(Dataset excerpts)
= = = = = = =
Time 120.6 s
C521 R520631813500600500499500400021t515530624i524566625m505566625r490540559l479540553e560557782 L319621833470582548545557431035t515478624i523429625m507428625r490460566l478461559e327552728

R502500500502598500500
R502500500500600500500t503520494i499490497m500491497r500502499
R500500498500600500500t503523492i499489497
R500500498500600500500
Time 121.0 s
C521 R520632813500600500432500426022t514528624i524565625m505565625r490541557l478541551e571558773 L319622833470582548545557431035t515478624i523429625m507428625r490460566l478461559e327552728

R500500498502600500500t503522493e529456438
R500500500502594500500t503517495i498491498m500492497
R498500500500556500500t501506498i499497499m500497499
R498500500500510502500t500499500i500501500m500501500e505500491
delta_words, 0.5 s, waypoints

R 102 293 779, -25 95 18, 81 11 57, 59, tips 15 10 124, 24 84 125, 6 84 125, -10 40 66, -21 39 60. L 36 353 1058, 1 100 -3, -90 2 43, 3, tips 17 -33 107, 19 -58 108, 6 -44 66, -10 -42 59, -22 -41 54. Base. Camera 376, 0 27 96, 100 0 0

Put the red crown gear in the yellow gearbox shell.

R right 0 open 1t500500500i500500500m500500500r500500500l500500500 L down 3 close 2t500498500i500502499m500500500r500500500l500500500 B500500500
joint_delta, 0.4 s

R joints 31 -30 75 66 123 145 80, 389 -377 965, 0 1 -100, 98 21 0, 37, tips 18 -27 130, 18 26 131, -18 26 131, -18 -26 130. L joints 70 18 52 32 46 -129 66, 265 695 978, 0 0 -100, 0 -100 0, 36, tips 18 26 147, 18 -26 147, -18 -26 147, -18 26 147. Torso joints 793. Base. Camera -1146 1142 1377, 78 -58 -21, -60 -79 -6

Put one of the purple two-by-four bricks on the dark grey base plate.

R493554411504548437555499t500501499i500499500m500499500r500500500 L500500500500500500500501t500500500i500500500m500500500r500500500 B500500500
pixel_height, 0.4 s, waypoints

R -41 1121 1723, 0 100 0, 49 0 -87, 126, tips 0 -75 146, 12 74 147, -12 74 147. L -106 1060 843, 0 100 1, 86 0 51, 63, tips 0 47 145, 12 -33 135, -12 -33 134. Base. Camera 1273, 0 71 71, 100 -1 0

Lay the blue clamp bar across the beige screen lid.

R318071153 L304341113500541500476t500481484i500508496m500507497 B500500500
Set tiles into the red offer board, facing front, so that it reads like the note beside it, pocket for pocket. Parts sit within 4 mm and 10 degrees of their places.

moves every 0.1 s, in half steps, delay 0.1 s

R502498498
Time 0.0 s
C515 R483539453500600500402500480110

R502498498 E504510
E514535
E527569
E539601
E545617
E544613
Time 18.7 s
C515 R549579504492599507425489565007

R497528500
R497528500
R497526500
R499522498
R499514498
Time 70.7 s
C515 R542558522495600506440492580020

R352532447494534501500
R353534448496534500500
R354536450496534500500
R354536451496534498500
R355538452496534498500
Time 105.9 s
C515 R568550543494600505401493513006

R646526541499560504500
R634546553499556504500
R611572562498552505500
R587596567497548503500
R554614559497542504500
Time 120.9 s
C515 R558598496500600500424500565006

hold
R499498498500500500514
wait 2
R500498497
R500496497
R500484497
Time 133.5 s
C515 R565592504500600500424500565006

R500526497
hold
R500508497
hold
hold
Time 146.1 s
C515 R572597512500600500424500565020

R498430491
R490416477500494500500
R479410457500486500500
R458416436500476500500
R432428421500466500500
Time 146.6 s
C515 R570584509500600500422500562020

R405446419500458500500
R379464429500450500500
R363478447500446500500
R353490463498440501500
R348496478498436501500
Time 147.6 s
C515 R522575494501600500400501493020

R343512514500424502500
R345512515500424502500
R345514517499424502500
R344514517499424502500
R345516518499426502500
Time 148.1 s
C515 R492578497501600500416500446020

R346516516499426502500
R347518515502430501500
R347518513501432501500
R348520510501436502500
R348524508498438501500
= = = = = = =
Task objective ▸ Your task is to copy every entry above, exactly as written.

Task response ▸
Time 120.6 s
C521 R520631813500600500499500400021t515530624i524566625m505566625r490540559l479540553e560557782 L319621833470582548545557431035t515478624i523429625m507428625r490460566l478461559e327552728

R502500500502598500500
R502500500500600500500t503520494i499490497m500491497r500502499
R500500498500600500500t503523492i499489497
R500500498500600500500
Time 121.0 s
C521 R520632813500600500432500426022t514528624i524565625m505565625r490541557l478541551e571558773 L319622833470582548545557431035t515478624i523429625m507428625r490460566l478461559e327552728

R500500498502600500500t503522493e529456438
R500500500502594500500t503517495i498491498m500492497
R498500500500556500500t501506498i499497499m500497499
R498500500500510502500t500499500i500501500m500501500e505500491
delta_words, 0.5 s, waypoints

R 102 293 779, -25 95 18, 81 11 57, 59, tips 15 10 124, 24 84 125, 6 84 125, -10 40 66, -21 39 60. L 36 353 1058, 1 100 -3, -90 2 43, 3, tips 17 -33 107, 19 -58 108, 6 -44 66, -10 -42 59, -22 -41 54. Base. Camera 376, 0 27 96, 100 0 0

Put the red crown gear in the yellow gearbox shell.

R right 0 open 1t500500500i500500500m500500500r500500500l500500500 L down 3 close 2t500498500i500502499m500500500r500500500l500500500 B500500500
joint_delta, 0.4 s

R joints 31 -30 75 66 123 145 80, 389 -377 965, 0 1 -100, 98 21 0, 37, tips 18 -27 130, 18 26 131, -18 26 131, -18 -26 130. L joints 70 18 52 32 46 -129 66, 265 695 978, 0 0 -100, 0 -100 0, 36, tips 18 26 147, 18 -26 147, -18 -26 147, -18 26 147. Torso joints 793. Base. Camera -1146 1142 1377, 78 -58 -21, -60 -79 -6

Put one of the purple two-by-four bricks on the dark grey base plate.

R493554411504548437555499t500501499i500499500m500499500r500500500 L500500500500500500500501t500500500i500500500m500500500r500500500 B500500500
pixel_height, 0.4 s, waypoints

R -41 1121 1723, 0 100 0, 49 0 -87, 126, tips 0 -75 146, 12 74 147, -12 74 147. L -106 1060 843, 0 100 1, 86 0 51, 63, tips 0 47 145, 12 -33 135, -12 -33 134. Base. Camera 1273, 0 71 71, 100 -1 0

Lay the blue clamp bar across the beige screen lid.

R318071153 L304341113500541500476t500481484i500508496m500507497 B500500500
Set tiles into the red offer board, facing front, so that it reads like the note beside it, pocket for pocket. Parts sit within 4 mm and 10 degrees of their places.

moves every 0.1 s, in half steps, delay 0.1 s

R502498498
Time 0.0 s
C515 R483539453500600500402500480110

R502498498 E504510
E514535
E527569
E539601
E545617
E544613
Time 18.7 s
C515 R549579504492599507425489565007

R497528500
R497528500
R497526500
R499522498
R499514498
Time 70.7 s
C515 R542558522495600506440492580020

R352532447494534501500
R353534448496534500500
R354536450496534500500
R354536451496534498500
R355538452496534498500
Time 105.9 s
C515 R568550543494600505401493513006

R646526541499560504500
R634546553499556504500
R611572562498552505500
R587596567497548503500
R554614559497542504500
Time 120.9 s
C515 R558598496500600500424500565006

hold
R499498498500500500514
wait 2
R500498497
R500496497
R500484497
Time 133.5 s
C515 R565592504500600500424500565006

R500526497
hold
R500508497
hold
hold
Time 146.1 s
C515 R572597512500600500424500565020

R498430491
R490416477500494500500
R479410457500486500500
R458416436500476500500
R432428421500466500500
Time 146.6 s
C515 R570584509500600500422500562020

R405446419500458500500
R379464429500450500500
R363478447500446500500
R353490463498440501500
R348496478498436501500
Time 147.6 s
C515 R522575494501600500400501493020

R343512514500424502500
R345512515500424502500
R345514517499424502500
R344514517499424502500
R345516518499426502500
Time 148.1 s
C515 R492578497501600500416500446020

R346516516499426502500
R347518515502430501500
R347518513501432501500
R348520510501436502500
R348524508498438501500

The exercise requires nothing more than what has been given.